В начале весны, с появлением на земле первых проталин и зелёных травинок, Саэт родила мальчика. Ей помогали женщины из Мерва и одна повитуха хунну. Несмотря на то, что Лаций считал их ещё большими варварами, чем парфян, он был вынужден признать, что общаться с этими кочевниками было проще и легче. Если кто-то нуждался в помощи, они сразу же делали то, что надо, а если не могли, то просто отходили в сторону.
Атилла был рад рождению сына. Он попросил Лация помочь ему принести жертву богам согласно законам Рима и получить их благословение, чтобы ребёнок рос сильным и здоровым. Он решил назвать его Зеноном.
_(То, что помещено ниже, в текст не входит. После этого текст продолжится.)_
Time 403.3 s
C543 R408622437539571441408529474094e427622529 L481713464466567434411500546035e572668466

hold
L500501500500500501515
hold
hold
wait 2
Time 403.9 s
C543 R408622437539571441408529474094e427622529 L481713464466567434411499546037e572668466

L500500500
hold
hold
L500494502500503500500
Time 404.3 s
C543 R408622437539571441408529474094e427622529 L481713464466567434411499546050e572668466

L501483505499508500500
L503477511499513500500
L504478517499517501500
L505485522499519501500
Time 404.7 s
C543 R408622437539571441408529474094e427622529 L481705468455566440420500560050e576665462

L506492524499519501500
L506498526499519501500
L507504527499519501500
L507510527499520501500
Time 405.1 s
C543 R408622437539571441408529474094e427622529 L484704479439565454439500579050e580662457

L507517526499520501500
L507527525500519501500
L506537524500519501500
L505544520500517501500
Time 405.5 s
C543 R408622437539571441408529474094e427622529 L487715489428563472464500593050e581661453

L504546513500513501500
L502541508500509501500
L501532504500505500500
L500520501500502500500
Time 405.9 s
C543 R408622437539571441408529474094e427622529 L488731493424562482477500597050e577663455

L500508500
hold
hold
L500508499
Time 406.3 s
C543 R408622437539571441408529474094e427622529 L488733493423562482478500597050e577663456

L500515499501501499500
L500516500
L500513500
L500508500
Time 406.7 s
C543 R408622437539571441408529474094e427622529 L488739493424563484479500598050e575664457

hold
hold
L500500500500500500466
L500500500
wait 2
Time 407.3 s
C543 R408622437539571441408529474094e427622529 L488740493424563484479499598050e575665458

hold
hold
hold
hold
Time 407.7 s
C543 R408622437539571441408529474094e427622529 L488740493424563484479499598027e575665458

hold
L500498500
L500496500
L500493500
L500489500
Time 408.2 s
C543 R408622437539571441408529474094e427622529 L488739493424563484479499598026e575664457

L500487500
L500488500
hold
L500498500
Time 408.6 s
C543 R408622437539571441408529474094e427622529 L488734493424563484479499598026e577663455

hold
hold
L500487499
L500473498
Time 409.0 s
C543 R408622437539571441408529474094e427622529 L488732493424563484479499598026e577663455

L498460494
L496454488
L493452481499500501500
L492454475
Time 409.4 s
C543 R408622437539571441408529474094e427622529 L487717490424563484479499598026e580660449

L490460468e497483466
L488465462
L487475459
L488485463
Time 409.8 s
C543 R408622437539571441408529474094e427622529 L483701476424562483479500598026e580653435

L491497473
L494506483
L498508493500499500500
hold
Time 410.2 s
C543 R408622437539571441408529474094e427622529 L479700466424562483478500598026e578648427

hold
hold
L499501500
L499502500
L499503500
Лацию пришлось провести всю ночь в ожидании знаков на небе, но весенние ночи были ужаснее зимних из-за промозглых леденящих порывов ветра, и он вернулся в палатку ещё до полуночи, сказав, что видел на небе благоприятные знаки – несколько ярких следов от падающих звёзд. След были длинным, и это был хороший знак. По правде говоря, Лаций так сильно замёрз, что уже не помнил, видел ли эти звёзды или это были замёрзшие слёзы у него на ресницах. Но в душе он нашёл оправдание своему поступку – от такого сильного и храброго воина не мог родиться слабый и болезненный ребёнок. Поэтому он искренне поздравил друга и лёг спать с чувством выполненного долга. По словам хунну, солнце скоро должно было стать горячим, но пока приходилось греться у костров под шкурами, внутри гэров. И Лаций постепенно стал привыкать к жизни в большой палатке лули-князя, который так долго отсутствовал вместе со своим шаньюем.